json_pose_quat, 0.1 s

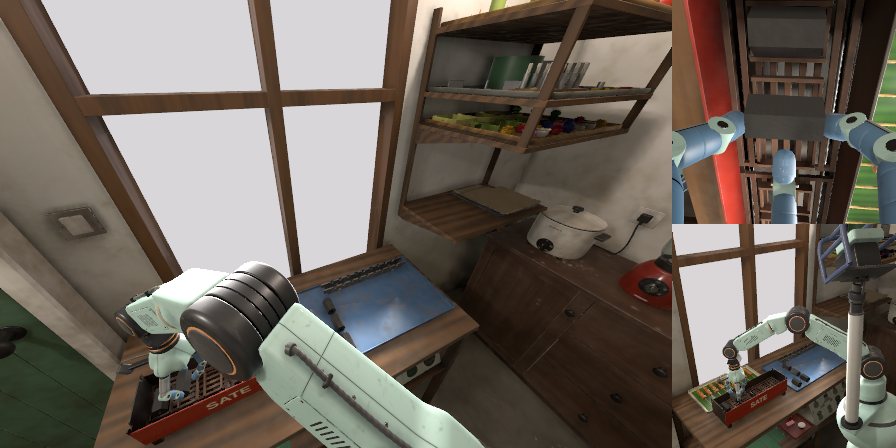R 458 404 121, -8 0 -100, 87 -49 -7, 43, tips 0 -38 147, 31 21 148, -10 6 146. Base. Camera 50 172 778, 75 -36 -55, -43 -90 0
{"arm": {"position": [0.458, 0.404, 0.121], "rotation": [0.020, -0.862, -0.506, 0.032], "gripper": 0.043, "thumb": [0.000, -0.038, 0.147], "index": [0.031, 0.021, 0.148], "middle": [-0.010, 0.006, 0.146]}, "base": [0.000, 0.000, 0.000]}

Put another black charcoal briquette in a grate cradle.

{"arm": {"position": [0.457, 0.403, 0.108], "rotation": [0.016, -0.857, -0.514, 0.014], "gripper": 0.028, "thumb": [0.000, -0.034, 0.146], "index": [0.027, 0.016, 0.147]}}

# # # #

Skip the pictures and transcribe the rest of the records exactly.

json_pose_quat, 0.1 s

R 458 404 121, -8 0 -100, 87 -49 -7, 43, tips 0 -38 147, 31 21 148, -10 6 146. Base. Camera 50 172 778, 75 -36 -55, -43 -90 0
{"arm": {"position": [0.458, 0.404, 0.121], "rotation": [0.020, -0.862, -0.506, 0.032], "gripper": 0.043, "thumb": [0.000, -0.038, 0.147], "index": [0.031, 0.021, 0.148], "middle": [-0.010, 0.006, 0.146]}, "base": [0.000, 0.000, 0.000]}

Put another black charcoal briquette in a grate cradle.

{"arm": {"position": [0.457, 0.403, 0.108], "rotation": [0.016, -0.857, -0.514, 0.014], "gripper": 0.028, "thumb": [0.000, -0.034, 0.146], "index": [0.027, 0.016, 0.147]}}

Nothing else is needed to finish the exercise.